Example Claude Desktop style configuration:

```json
{
  "mcpServers": {
    "healthcare-document-intelligence": {
      "command": "python",
      "args": ["-m", "meddoc_intel.mcp.server"],
      "cwd": "/absolute/path/to/healthcare-document-intelligence-rag-mcp"
    }
  }
}
```

## API

Core endpoints:

- `GET /health`
- `POST /documents`
- `POST /query`
- `POST /summaries`
- `POST /redact`
- `GET /documents`

See [docs/API.md](docs/API.md) for examples.

## Evaluation

Seed the sample index and run the retrieval smoke evaluation:

```bash
make seed
python scripts/evaluate_retrieval.py
```

The evaluation uses expected-document recall for simple, reviewable regression checks.

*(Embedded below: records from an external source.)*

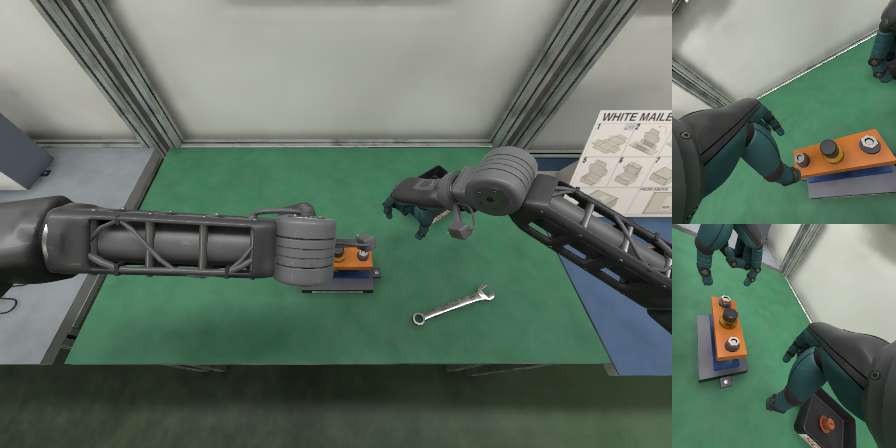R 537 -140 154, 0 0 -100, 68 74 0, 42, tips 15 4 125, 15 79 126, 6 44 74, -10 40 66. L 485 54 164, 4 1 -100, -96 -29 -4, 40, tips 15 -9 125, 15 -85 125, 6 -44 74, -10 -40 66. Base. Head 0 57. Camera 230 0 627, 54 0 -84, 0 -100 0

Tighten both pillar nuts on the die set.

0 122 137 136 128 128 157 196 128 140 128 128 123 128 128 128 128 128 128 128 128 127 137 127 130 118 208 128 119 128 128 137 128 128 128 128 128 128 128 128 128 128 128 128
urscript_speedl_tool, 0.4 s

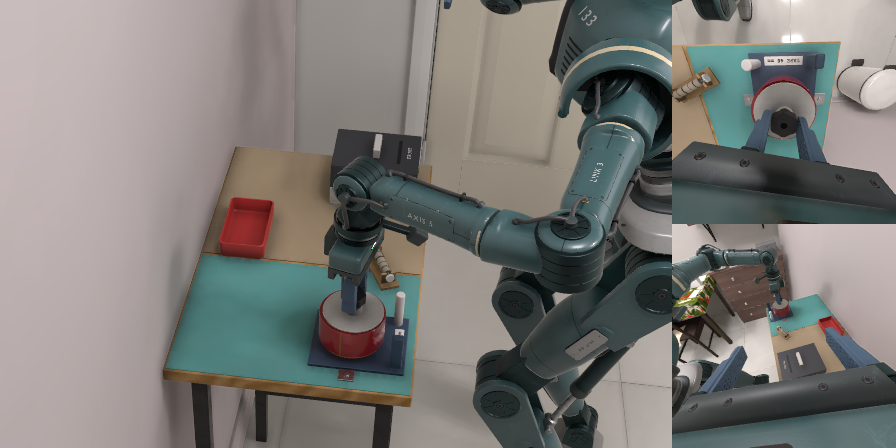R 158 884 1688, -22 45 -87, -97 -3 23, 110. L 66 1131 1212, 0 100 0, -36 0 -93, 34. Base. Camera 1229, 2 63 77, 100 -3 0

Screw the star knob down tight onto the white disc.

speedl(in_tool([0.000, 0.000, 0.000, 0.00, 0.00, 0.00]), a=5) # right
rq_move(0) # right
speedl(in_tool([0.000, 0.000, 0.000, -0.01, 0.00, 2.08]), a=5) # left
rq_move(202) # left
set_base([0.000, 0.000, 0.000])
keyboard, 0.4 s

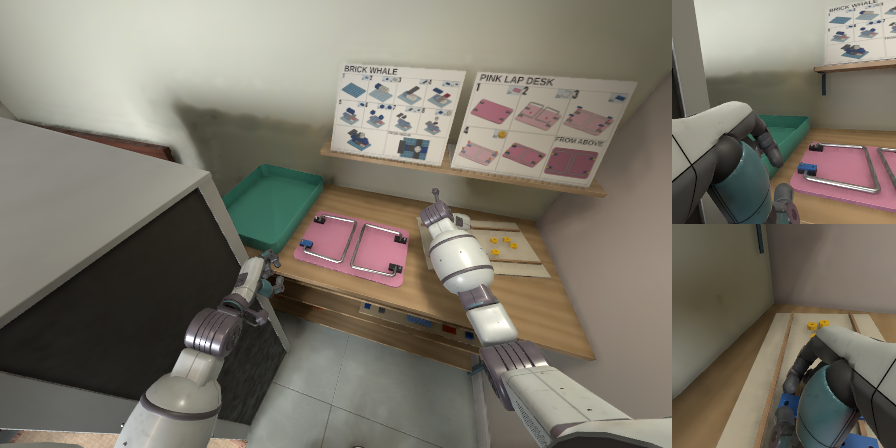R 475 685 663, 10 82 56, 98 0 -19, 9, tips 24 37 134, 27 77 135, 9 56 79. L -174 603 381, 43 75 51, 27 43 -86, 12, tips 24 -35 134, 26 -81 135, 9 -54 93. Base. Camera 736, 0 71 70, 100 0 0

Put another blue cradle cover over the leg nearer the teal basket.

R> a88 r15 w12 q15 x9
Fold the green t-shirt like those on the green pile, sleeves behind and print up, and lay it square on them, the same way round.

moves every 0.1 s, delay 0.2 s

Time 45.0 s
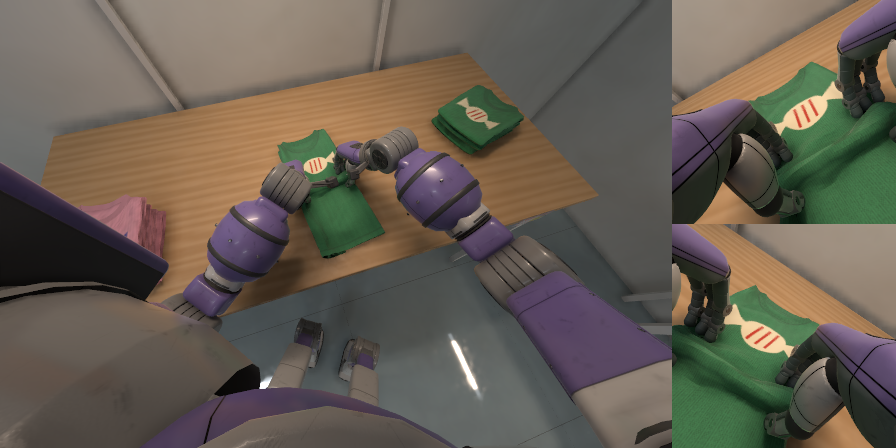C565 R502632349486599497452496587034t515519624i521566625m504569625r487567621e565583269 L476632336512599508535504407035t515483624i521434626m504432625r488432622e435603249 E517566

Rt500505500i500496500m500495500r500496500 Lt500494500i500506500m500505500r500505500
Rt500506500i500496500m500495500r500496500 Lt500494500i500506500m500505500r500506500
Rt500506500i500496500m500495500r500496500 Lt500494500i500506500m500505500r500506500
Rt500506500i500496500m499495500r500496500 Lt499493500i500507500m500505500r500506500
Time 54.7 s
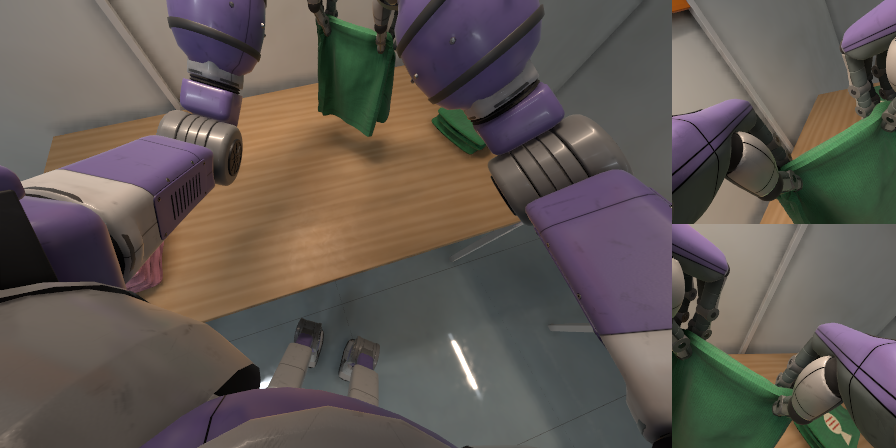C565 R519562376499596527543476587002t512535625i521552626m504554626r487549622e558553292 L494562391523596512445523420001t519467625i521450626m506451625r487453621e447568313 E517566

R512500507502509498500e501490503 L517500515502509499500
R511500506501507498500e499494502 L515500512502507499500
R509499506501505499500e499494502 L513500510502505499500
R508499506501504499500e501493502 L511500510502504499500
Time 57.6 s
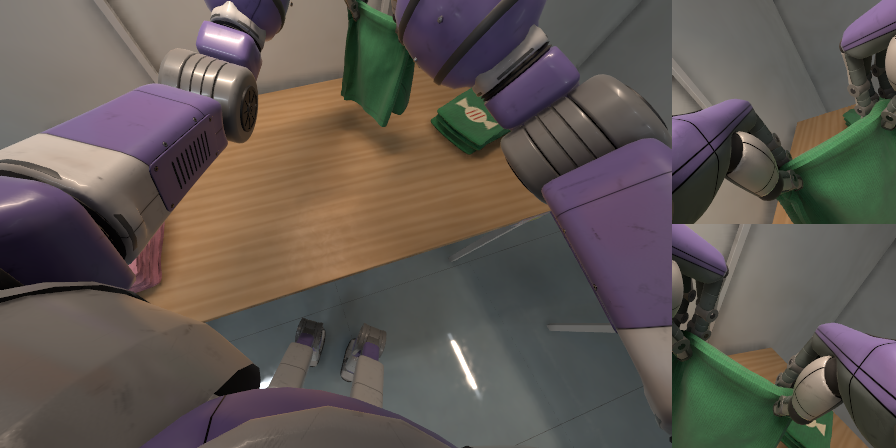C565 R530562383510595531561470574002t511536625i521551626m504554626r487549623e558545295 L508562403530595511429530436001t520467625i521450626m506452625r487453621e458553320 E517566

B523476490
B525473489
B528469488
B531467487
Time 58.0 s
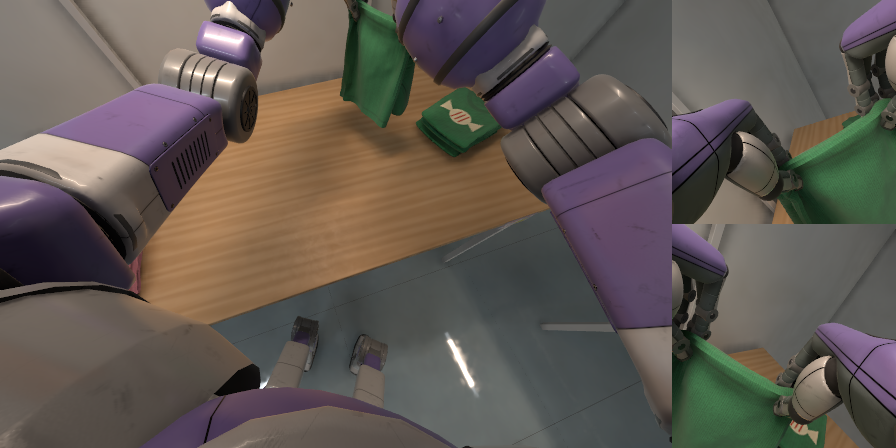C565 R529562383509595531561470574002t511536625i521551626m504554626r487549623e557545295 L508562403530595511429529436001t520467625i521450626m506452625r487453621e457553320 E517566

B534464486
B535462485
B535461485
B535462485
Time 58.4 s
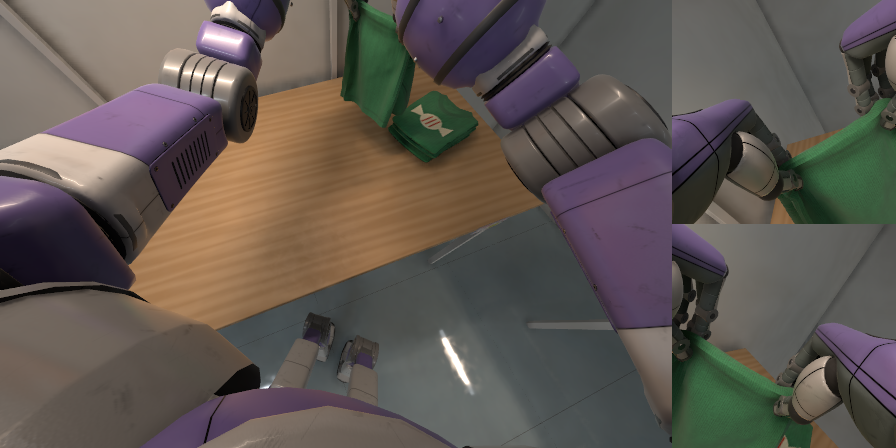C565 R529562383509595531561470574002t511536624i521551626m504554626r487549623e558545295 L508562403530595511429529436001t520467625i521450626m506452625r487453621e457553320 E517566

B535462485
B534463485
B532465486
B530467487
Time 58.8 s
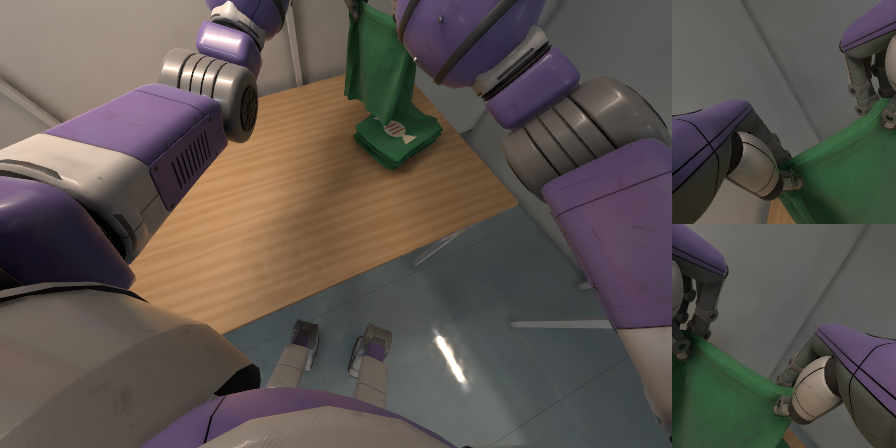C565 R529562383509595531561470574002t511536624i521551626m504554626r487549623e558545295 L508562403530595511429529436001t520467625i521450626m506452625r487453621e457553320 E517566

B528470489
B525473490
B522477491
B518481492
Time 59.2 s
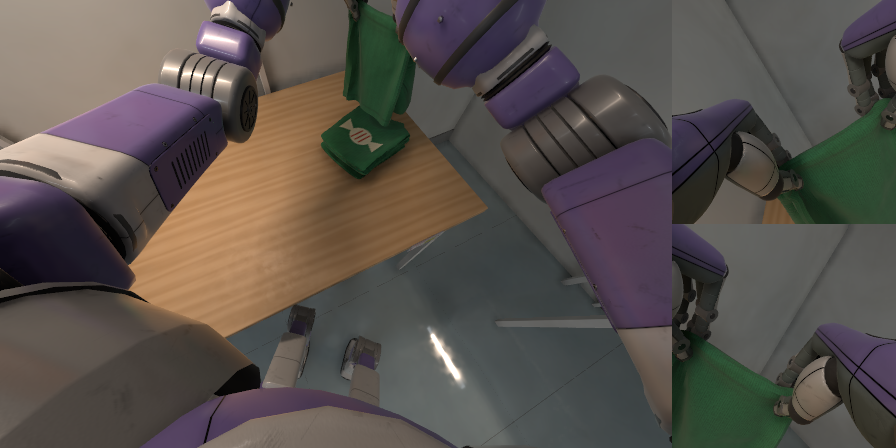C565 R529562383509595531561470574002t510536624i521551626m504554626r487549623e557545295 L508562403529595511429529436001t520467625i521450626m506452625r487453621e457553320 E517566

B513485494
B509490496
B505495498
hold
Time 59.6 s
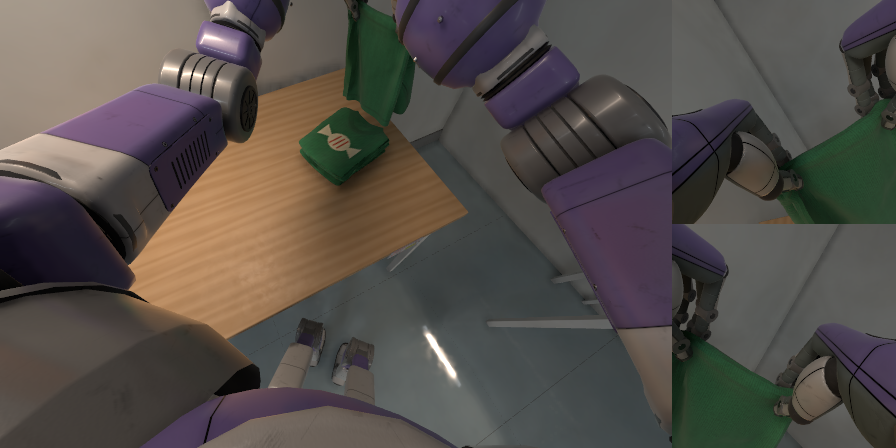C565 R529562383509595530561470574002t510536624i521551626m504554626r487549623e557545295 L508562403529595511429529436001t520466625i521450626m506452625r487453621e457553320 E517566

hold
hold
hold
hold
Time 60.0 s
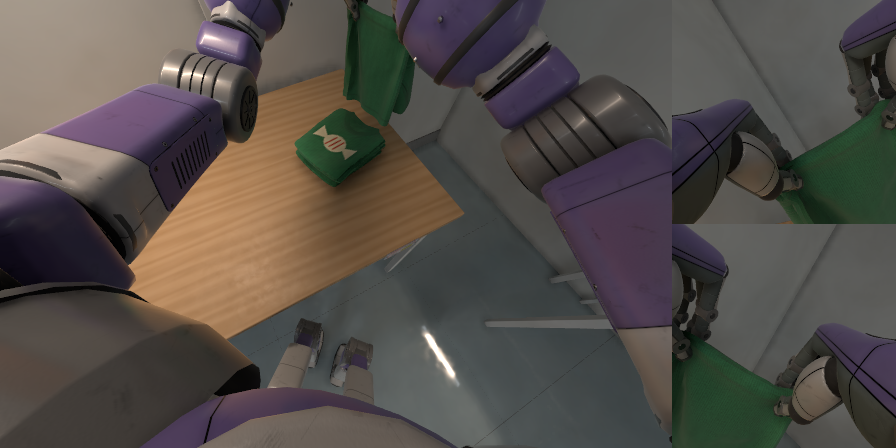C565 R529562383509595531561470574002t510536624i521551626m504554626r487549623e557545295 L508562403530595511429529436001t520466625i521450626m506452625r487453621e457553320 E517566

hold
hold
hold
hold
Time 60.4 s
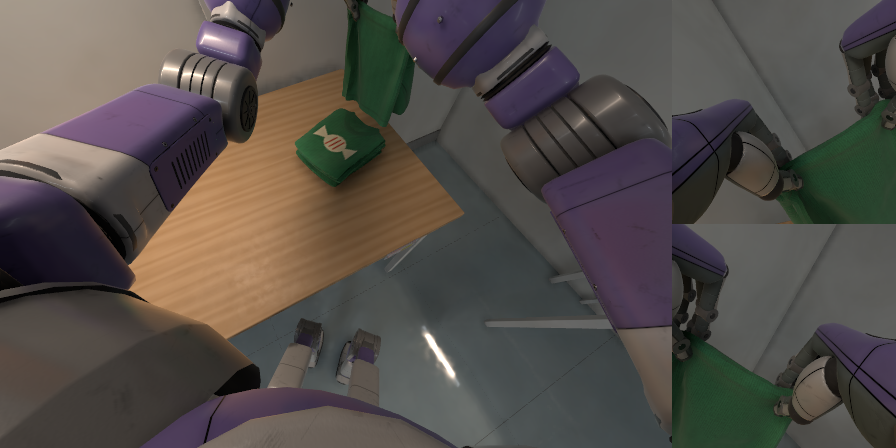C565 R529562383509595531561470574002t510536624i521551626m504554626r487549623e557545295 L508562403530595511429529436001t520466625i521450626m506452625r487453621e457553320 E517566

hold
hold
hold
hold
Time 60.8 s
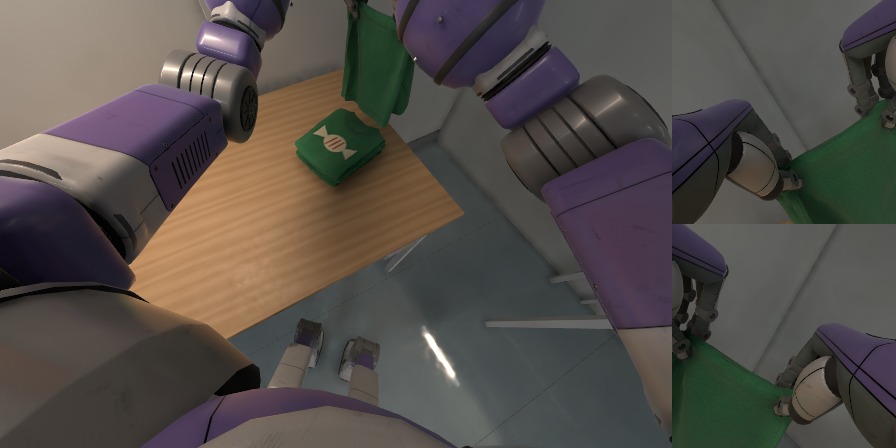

See [docs/ML_PIPELINE.md](docs/ML_PIPELINE.md).

## Configuration

The default setup uses deterministic local embeddings, which are ideal for demos, CI, and reproducible tests.

Optional OpenAI support:

```env
EMBEDDING_PROVIDER=openai
OPENAI_API_KEY=sk-...
OPENAI_EMBEDDING_MODEL=text-embedding-3-small
```

This project is a developer portfolio and prototyping system. It is not medical advice, not a diagnostic device, and not a substitute for professional clinical judgment.